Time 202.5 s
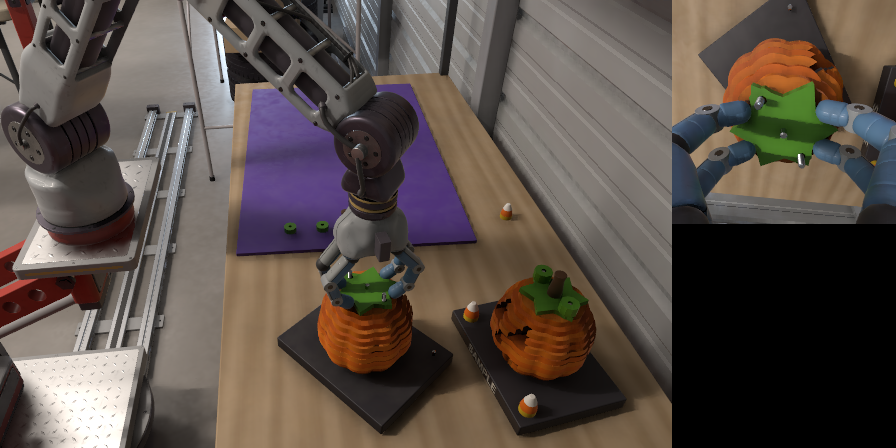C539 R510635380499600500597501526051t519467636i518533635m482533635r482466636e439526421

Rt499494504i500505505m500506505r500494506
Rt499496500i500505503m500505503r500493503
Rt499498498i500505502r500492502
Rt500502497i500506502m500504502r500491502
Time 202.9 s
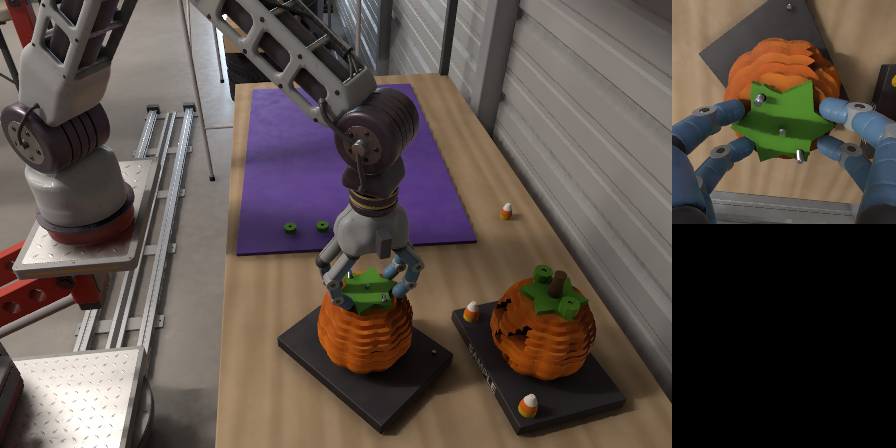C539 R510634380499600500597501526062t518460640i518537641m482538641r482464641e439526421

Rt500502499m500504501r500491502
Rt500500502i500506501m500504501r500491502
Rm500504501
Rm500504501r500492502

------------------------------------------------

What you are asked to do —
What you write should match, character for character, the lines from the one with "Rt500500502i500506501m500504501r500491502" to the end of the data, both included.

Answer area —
Rt500500502i500506501m500504501r500491502
Rm500504501
Rm500504501r500492502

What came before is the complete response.